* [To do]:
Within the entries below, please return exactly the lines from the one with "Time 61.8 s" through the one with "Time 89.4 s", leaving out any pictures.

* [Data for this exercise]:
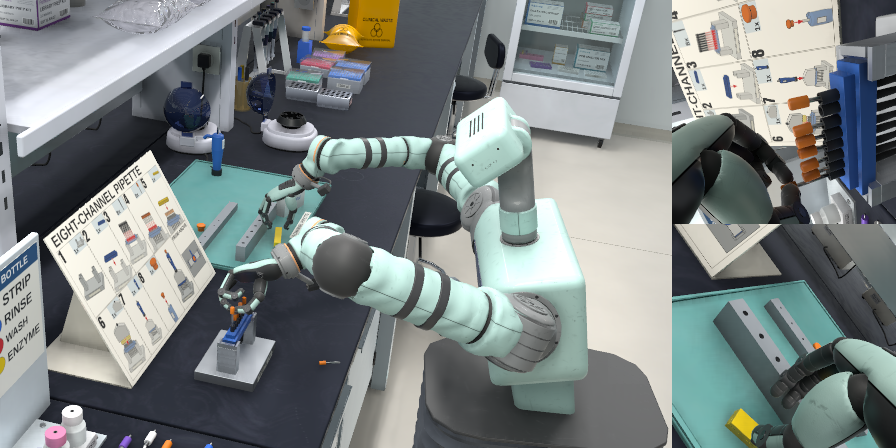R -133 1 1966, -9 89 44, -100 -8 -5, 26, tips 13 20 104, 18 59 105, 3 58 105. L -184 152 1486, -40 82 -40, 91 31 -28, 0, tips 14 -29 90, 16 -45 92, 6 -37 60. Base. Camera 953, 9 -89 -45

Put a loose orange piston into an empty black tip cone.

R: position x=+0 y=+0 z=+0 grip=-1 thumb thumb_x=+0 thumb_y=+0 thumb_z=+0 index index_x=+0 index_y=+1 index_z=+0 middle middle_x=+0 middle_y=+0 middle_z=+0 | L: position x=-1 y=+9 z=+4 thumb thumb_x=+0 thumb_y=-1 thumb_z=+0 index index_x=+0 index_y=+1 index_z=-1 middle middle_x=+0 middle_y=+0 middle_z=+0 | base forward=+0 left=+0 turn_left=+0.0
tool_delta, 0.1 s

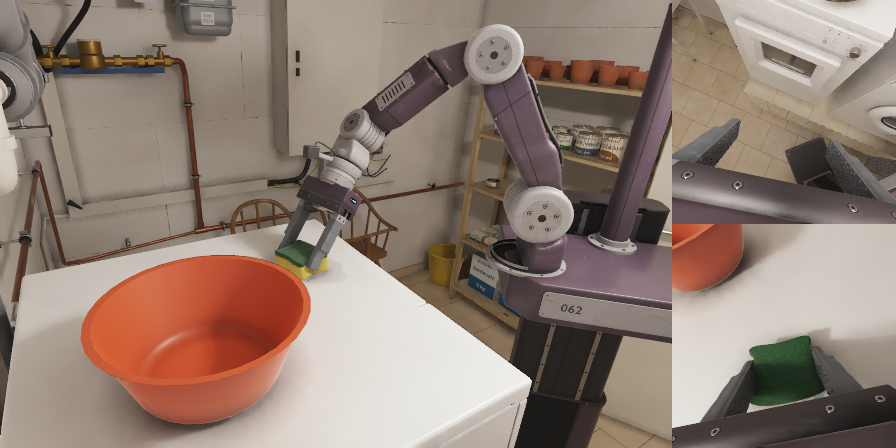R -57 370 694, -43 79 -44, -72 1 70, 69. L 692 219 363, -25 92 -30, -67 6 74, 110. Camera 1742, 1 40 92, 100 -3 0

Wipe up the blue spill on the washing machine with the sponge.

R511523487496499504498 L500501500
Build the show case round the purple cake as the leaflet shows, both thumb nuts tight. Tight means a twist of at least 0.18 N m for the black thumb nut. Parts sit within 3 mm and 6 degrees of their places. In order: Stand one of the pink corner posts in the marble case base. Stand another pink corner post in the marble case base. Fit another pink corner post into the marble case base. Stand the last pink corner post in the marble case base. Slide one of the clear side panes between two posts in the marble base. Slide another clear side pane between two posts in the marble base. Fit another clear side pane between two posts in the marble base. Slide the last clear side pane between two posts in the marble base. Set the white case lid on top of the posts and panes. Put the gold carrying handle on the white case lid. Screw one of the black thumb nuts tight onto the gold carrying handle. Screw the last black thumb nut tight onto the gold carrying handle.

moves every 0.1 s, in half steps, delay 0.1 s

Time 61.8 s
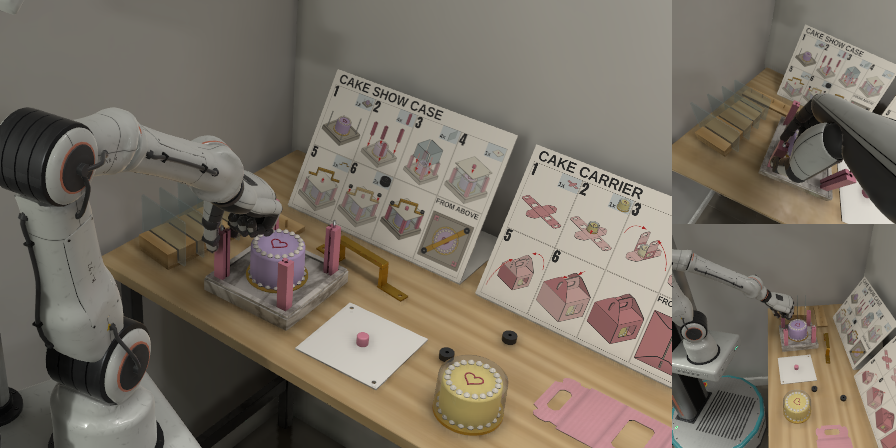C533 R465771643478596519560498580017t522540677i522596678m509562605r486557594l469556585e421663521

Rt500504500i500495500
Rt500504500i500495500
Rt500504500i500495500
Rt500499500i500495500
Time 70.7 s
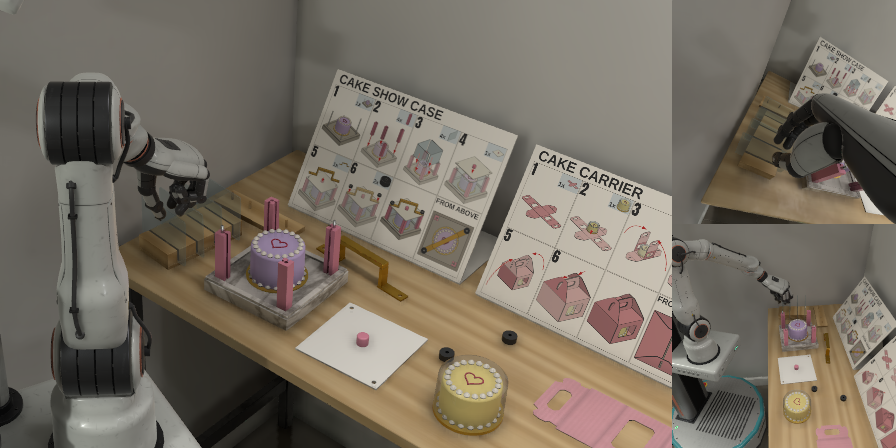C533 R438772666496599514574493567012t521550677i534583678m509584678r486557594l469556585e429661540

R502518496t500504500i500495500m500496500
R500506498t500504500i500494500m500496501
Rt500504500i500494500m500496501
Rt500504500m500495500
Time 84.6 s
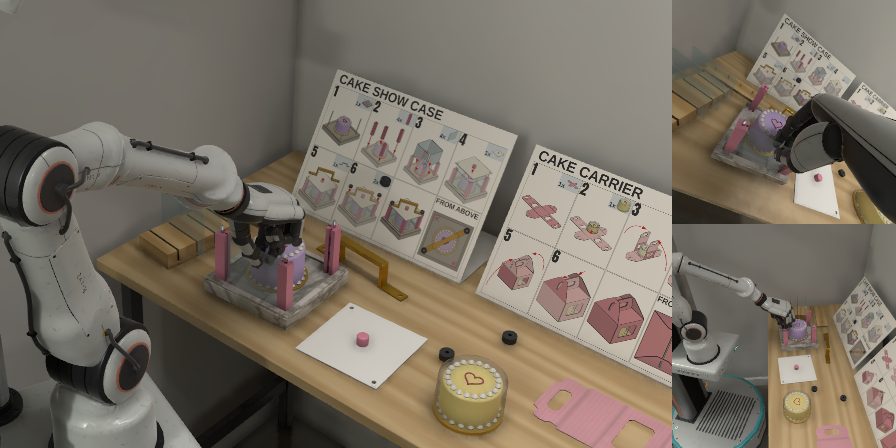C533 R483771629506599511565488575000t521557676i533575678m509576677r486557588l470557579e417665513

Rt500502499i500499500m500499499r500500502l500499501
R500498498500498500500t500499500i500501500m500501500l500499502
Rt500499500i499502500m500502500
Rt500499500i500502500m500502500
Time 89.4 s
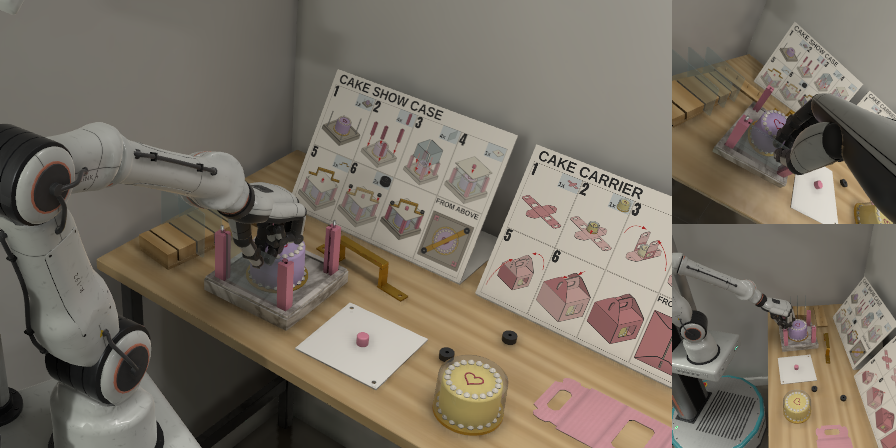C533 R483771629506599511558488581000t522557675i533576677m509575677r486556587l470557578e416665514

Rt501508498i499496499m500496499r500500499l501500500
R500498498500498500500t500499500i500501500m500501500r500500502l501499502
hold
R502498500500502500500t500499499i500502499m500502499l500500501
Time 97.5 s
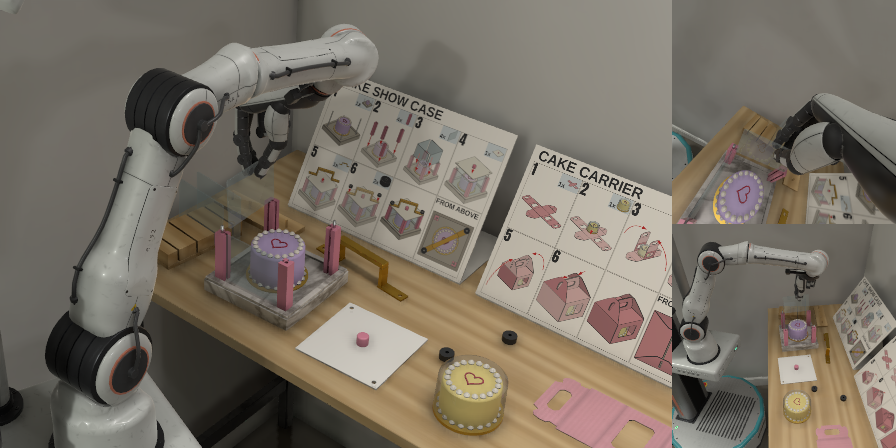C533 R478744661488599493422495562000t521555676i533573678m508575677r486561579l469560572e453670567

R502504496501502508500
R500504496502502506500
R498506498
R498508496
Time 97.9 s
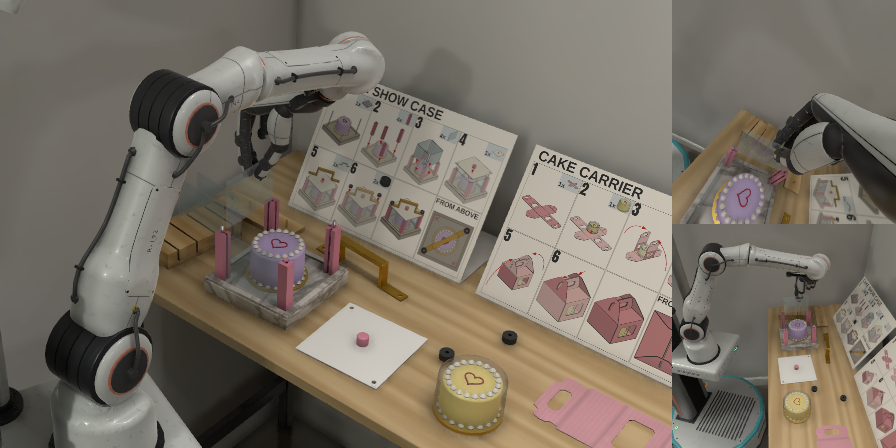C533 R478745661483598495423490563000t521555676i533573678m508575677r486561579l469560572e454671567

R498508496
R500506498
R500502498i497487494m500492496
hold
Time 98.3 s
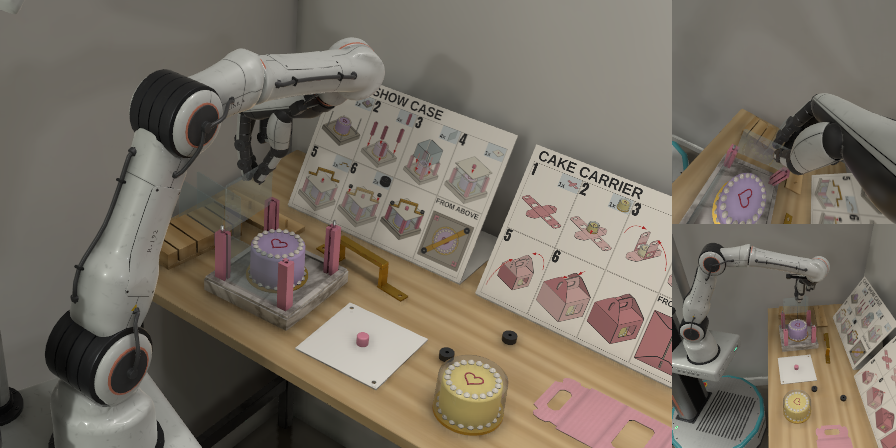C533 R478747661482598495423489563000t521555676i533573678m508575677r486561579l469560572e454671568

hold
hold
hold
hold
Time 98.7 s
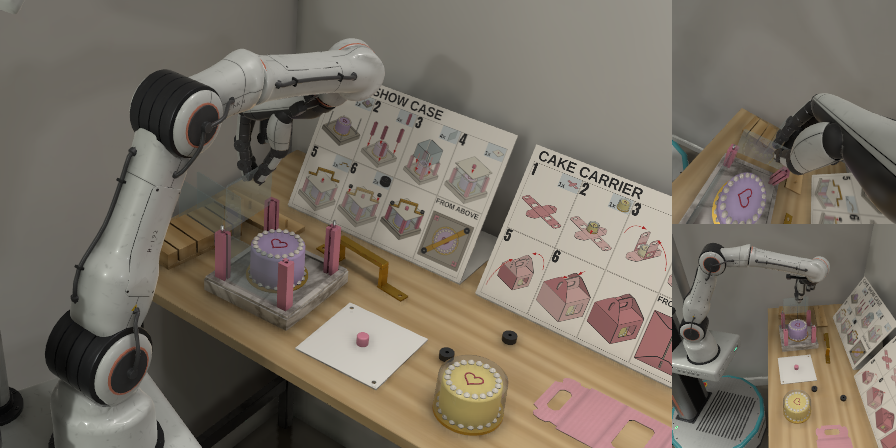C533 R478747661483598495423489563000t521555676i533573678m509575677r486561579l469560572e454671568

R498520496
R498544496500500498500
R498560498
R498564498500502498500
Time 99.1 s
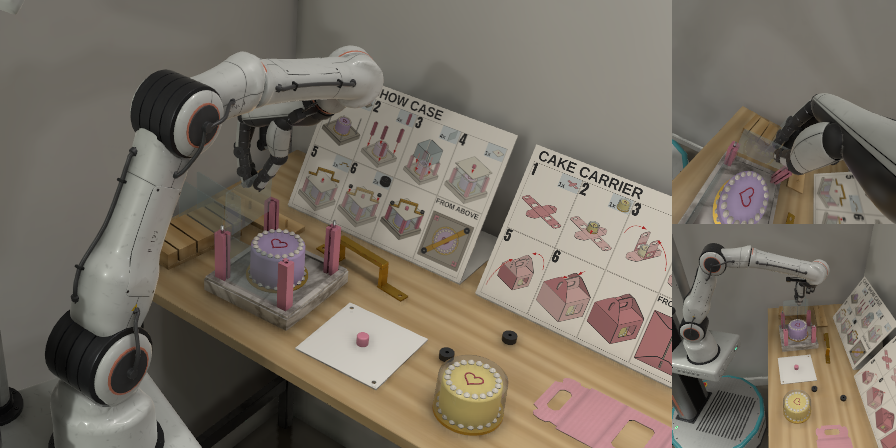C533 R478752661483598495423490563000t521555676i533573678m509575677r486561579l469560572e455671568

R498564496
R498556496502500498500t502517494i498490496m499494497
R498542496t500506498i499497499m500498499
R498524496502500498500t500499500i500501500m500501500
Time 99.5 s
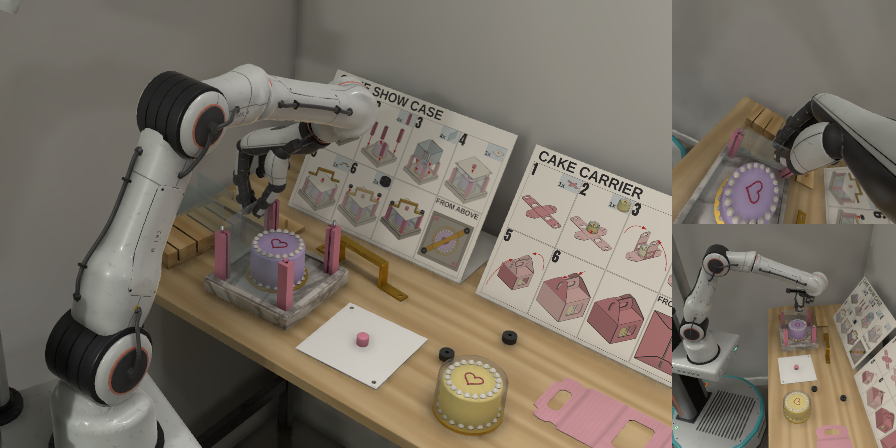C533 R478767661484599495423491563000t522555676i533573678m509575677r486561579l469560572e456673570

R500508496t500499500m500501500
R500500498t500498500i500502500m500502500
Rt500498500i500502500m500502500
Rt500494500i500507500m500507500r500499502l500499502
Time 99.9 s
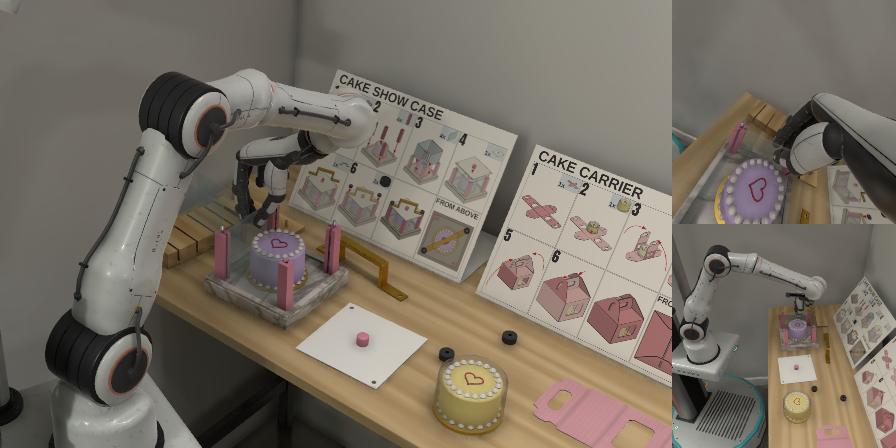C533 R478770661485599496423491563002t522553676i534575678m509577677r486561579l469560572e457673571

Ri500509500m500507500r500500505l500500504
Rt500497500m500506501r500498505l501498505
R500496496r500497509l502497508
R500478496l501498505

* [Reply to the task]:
Time 61.8 s
C533 R465771643478596519560498580017t522540677i522596678m509562605r486557594l469556585e421663521

Rt500504500i500495500
Rt500504500i500495500
Rt500504500i500495500
Rt500499500i500495500
Time 70.7 s
C533 R438772666496599514574493567012t521550677i534583678m509584678r486557594l469556585e429661540

R502518496t500504500i500495500m500496500
R500506498t500504500i500494500m500496501
Rt500504500i500494500m500496501
Rt500504500m500495500
Time 84.6 s
C533 R483771629506599511565488575000t521557676i533575678m509576677r486557588l470557579e417665513

Rt500502499i500499500m500499499r500500502l500499501
R500498498500498500500t500499500i500501500m500501500l500499502
Rt500499500i499502500m500502500
Rt500499500i500502500m500502500
Time 89.4 s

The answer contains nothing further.